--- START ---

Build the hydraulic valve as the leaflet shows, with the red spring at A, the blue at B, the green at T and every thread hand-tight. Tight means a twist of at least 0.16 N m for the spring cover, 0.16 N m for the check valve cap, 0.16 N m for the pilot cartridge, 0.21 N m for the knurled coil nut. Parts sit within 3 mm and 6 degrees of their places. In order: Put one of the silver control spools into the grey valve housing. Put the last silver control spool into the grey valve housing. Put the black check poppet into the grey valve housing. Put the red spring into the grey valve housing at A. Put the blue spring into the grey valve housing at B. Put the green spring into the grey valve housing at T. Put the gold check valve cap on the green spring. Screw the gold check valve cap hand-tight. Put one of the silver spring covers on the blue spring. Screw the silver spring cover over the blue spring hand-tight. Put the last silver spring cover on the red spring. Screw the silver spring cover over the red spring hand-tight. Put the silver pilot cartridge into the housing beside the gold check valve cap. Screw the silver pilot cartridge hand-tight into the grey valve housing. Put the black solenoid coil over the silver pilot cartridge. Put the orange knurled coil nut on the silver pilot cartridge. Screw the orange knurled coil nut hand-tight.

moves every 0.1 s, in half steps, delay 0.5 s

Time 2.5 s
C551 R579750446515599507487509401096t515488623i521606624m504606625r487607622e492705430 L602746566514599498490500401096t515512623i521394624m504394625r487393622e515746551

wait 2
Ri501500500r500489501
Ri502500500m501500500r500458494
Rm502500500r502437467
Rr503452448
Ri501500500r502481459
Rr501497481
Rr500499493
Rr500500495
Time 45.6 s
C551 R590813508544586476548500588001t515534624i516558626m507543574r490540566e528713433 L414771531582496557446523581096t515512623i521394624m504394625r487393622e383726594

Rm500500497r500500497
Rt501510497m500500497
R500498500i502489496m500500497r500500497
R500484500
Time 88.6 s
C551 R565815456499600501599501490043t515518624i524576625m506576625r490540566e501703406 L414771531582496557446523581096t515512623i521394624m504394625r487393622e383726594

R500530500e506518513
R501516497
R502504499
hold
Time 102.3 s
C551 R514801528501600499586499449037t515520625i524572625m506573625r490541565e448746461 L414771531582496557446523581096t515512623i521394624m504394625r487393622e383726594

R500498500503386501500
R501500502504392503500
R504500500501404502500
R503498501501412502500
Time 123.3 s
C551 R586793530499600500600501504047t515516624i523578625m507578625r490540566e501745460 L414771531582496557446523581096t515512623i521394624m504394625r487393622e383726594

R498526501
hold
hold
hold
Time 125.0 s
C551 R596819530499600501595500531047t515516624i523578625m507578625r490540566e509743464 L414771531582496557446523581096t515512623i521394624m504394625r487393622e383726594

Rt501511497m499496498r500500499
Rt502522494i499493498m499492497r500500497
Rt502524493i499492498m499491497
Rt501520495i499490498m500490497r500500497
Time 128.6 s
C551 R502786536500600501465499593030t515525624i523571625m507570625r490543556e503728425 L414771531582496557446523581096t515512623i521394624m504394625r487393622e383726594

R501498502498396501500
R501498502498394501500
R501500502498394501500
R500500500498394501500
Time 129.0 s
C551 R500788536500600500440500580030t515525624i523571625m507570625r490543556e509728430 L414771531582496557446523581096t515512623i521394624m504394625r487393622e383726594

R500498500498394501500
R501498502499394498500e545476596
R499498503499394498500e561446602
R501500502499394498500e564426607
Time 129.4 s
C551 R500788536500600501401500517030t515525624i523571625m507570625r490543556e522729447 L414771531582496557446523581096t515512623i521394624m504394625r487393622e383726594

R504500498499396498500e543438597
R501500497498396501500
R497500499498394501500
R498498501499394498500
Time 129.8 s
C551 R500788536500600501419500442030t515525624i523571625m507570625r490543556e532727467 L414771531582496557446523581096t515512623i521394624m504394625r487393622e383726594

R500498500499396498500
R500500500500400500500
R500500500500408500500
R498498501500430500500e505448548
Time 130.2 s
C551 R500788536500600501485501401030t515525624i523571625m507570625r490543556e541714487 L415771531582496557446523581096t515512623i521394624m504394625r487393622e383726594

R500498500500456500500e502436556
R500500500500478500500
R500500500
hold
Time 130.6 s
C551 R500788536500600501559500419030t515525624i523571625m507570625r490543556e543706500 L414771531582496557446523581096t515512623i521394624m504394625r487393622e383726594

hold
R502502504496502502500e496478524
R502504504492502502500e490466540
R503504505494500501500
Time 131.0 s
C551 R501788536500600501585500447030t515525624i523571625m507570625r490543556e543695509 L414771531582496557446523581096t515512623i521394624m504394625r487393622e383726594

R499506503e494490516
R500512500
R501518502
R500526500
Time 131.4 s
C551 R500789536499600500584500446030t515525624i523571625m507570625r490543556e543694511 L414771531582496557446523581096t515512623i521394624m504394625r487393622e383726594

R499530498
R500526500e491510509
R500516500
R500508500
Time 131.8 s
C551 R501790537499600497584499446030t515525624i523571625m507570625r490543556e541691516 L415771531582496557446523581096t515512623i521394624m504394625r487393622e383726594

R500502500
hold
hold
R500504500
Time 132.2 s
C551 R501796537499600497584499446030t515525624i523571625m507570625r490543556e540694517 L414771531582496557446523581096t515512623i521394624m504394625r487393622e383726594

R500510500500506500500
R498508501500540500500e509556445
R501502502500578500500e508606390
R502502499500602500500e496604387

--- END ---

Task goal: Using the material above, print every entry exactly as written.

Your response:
Build the hydraulic valve as the leaflet shows, with the red spring at A, the blue at B, the green at T and every thread hand-tight. Tight means a twist of at least 0.16 N m for the spring cover, 0.16 N m for the check valve cap, 0.16 N m for the pilot cartridge, 0.21 N m for the knurled coil nut. Parts sit within 3 mm and 6 degrees of their places. In order: Put one of the silver control spools into the grey valve housing. Put the last silver control spool into the grey valve housing. Put the black check poppet into the grey valve housing. Put the red spring into the grey valve housing at A. Put the blue spring into the grey valve housing at B. Put the green spring into the grey valve housing at T. Put the gold check valve cap on the green spring. Screw the gold check valve cap hand-tight. Put one of the silver spring covers on the blue spring. Screw the silver spring cover over the blue spring hand-tight. Put the last silver spring cover on the red spring. Screw the silver spring cover over the red spring hand-tight. Put the silver pilot cartridge into the housing beside the gold check valve cap. Screw the silver pilot cartridge hand-tight into the grey valve housing. Put the black solenoid coil over the silver pilot cartridge. Put the orange knurled coil nut on the silver pilot cartridge. Screw the orange knurled coil nut hand-tight.

moves every 0.1 s, in half steps, delay 0.5 s

Time 2.5 s
C551 R579750446515599507487509401096t515488623i521606624m504606625r487607622e492705430 L602746566514599498490500401096t515512623i521394624m504394625r487393622e515746551

wait 2
Ri501500500r500489501
Ri502500500m501500500r500458494
Rm502500500r502437467
Rr503452448
Ri501500500r502481459
Rr501497481
Rr500499493
Rr500500495
Time 45.6 s
C551 R590813508544586476548500588001t515534624i516558626m507543574r490540566e528713433 L414771531582496557446523581096t515512623i521394624m504394625r487393622e383726594

Rm500500497r500500497
Rt501510497m500500497
R500498500i502489496m500500497r500500497
R500484500
Time 88.6 s
C551 R565815456499600501599501490043t515518624i524576625m506576625r490540566e501703406 L414771531582496557446523581096t515512623i521394624m504394625r487393622e383726594

R500530500e506518513
R501516497
R502504499
hold
Time 102.3 s
C551 R514801528501600499586499449037t515520625i524572625m506573625r490541565e448746461 L414771531582496557446523581096t515512623i521394624m504394625r487393622e383726594

R500498500503386501500
R501500502504392503500
R504500500501404502500
R503498501501412502500
Time 123.3 s
C551 R586793530499600500600501504047t515516624i523578625m507578625r490540566e501745460 L414771531582496557446523581096t515512623i521394624m504394625r487393622e383726594

R498526501
hold
hold
hold
Time 125.0 s
C551 R596819530499600501595500531047t515516624i523578625m507578625r490540566e509743464 L414771531582496557446523581096t515512623i521394624m504394625r487393622e383726594

Rt501511497m499496498r500500499
Rt502522494i499493498m499492497r500500497
Rt502524493i499492498m499491497
Rt501520495i499490498m500490497r500500497
Time 128.6 s
C551 R502786536500600501465499593030t515525624i523571625m507570625r490543556e503728425 L414771531582496557446523581096t515512623i521394624m504394625r487393622e383726594

R501498502498396501500
R501498502498394501500
R501500502498394501500
R500500500498394501500
Time 129.0 s
C551 R500788536500600500440500580030t515525624i523571625m507570625r490543556e509728430 L414771531582496557446523581096t515512623i521394624m504394625r487393622e383726594

R500498500498394501500
R501498502499394498500e545476596
R499498503499394498500e561446602
R501500502499394498500e564426607
Time 129.4 s
C551 R500788536500600501401500517030t515525624i523571625m507570625r490543556e522729447 L414771531582496557446523581096t515512623i521394624m504394625r487393622e383726594

R504500498499396498500e543438597
R501500497498396501500
R497500499498394501500
R498498501499394498500
Time 129.8 s
C551 R500788536500600501419500442030t515525624i523571625m507570625r490543556e532727467 L414771531582496557446523581096t515512623i521394624m504394625r487393622e383726594

R500498500499396498500
R500500500500400500500
R500500500500408500500
R498498501500430500500e505448548
Time 130.2 s
C551 R500788536500600501485501401030t515525624i523571625m507570625r490543556e541714487 L415771531582496557446523581096t515512623i521394624m504394625r487393622e383726594

R500498500500456500500e502436556
R500500500500478500500
R500500500
hold
Time 130.6 s
C551 R500788536500600501559500419030t515525624i523571625m507570625r490543556e543706500 L414771531582496557446523581096t515512623i521394624m504394625r487393622e383726594

hold
R502502504496502502500e496478524
R502504504492502502500e490466540
R503504505494500501500
Time 131.0 s
C551 R501788536500600501585500447030t515525624i523571625m507570625r490543556e543695509 L414771531582496557446523581096t515512623i521394624m504394625r487393622e383726594

R499506503e494490516
R500512500
R501518502
R500526500
Time 131.4 s
C551 R500789536499600500584500446030t515525624i523571625m507570625r490543556e543694511 L414771531582496557446523581096t515512623i521394624m504394625r487393622e383726594

R499530498
R500526500e491510509
R500516500
R500508500
Time 131.8 s
C551 R501790537499600497584499446030t515525624i523571625m507570625r490543556e541691516 L415771531582496557446523581096t515512623i521394624m504394625r487393622e383726594

R500502500
hold
hold
R500504500
Time 132.2 s
C551 R501796537499600497584499446030t515525624i523571625m507570625r490543556e540694517 L414771531582496557446523581096t515512623i521394624m504394625r487393622e383726594

R500510500500506500500
R498508501500540500500e509556445
R501502502500578500500e508606390
R502502499500602500500e496604387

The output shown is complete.